Gergen, who has been described by other officials as one of those presidential aides most concerned about leaks, said the new guidelines have been under consideration for several weeks and were discussed with Reagan at a meeting yesterday. He said they were not related to comments Baker made to The Dallas Morning News about Labor Secretary Raymond J. Donovan.

In another previous attempt to control leaks, White House telephone logs were searched to locate the sources of quotations from unnamed White House officials published by The Wall Street Journal about Baker's handling of the 1982 congressional election campaign. Gergen acknowledged yesterday that logs had been checked "once before," but said there was no such "organized effort" to scrutinize them.

He said the new press guidelines were supported by a "strong consensus" of Reagan's senior aides. Gergen and White House spokesman Larry Speakes said they supported the new guidelines, although Gergen added that "in the initial months of this administration I questioned something like this."

"We understand that there are going to be occasional leaks," Gergen said.

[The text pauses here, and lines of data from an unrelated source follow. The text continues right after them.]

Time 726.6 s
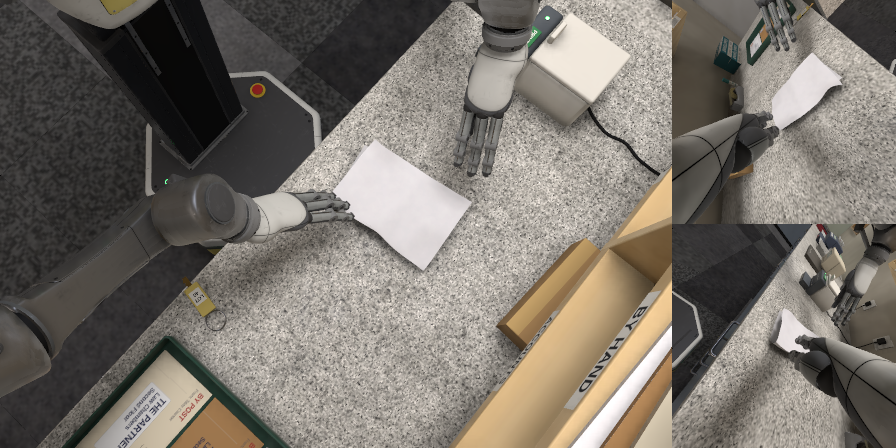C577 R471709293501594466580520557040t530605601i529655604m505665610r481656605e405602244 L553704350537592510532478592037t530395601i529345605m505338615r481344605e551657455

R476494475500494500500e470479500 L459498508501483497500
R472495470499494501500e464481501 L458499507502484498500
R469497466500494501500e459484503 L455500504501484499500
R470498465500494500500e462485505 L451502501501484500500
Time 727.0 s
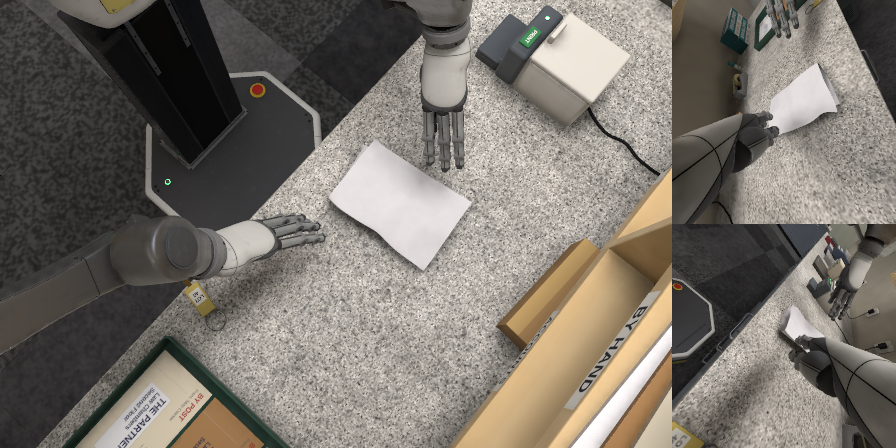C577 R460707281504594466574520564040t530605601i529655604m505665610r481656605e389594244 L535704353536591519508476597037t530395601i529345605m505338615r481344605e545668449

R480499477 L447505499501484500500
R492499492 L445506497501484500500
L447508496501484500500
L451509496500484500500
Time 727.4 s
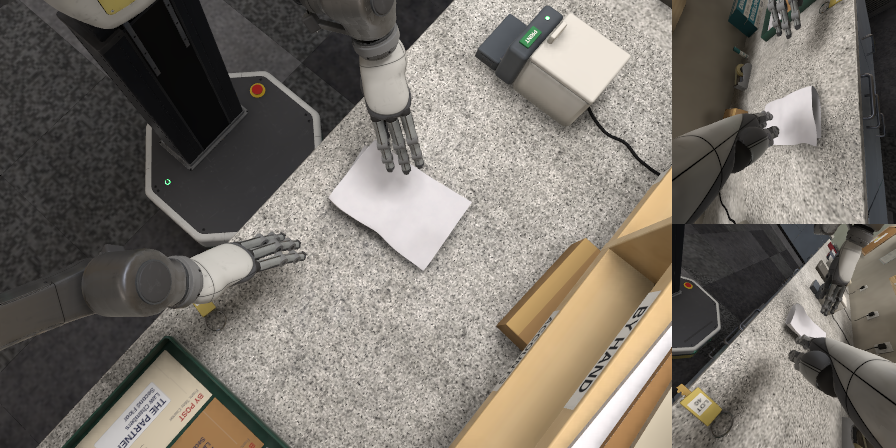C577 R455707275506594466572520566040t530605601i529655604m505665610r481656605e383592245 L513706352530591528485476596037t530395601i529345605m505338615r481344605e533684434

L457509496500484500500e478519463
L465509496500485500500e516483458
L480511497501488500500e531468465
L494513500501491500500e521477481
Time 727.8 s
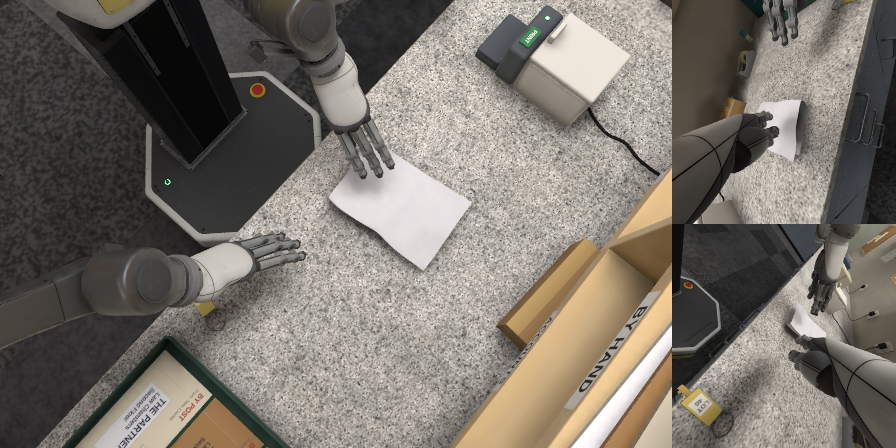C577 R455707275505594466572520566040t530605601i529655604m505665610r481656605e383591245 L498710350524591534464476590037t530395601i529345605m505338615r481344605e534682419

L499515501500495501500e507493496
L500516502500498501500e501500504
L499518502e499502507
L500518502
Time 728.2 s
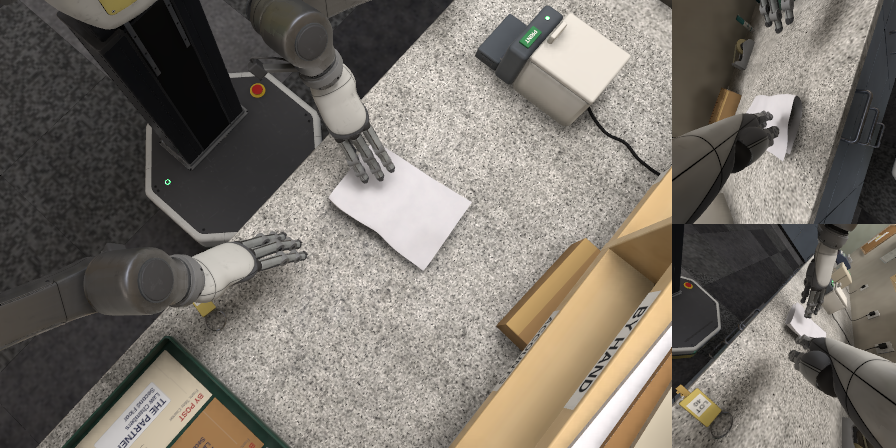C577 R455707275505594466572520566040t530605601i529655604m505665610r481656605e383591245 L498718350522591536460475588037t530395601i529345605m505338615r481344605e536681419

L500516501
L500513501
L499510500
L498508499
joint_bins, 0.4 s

Asked whether there would be penalties for violations of the order, he added, "Could be . . . . The president takes this very seriously."

The new rules apply to the White House, the Council of Economic Advisers, the Office of Management and Budget, the National Security Council and the Office of the Science Adviser, Baker said.

Under the new rules, "Requests for interviews or comments from members of the staff who have not already been designated to answer questions should first be referred to the White House communications department." Only after "receiving a clearance or recommendation" from Gergen's office will the staff member be allowed to make arrangements for the interview, according to the rules.

For most of the two years of the administration, Gergen and all Reagan's other senior aides have asked reporters if they could talk on "background," meaning that their names would not be used.

But the new guidelines state, "On-the-record interviews should be recognized as the best way to conduct most interviews with the press."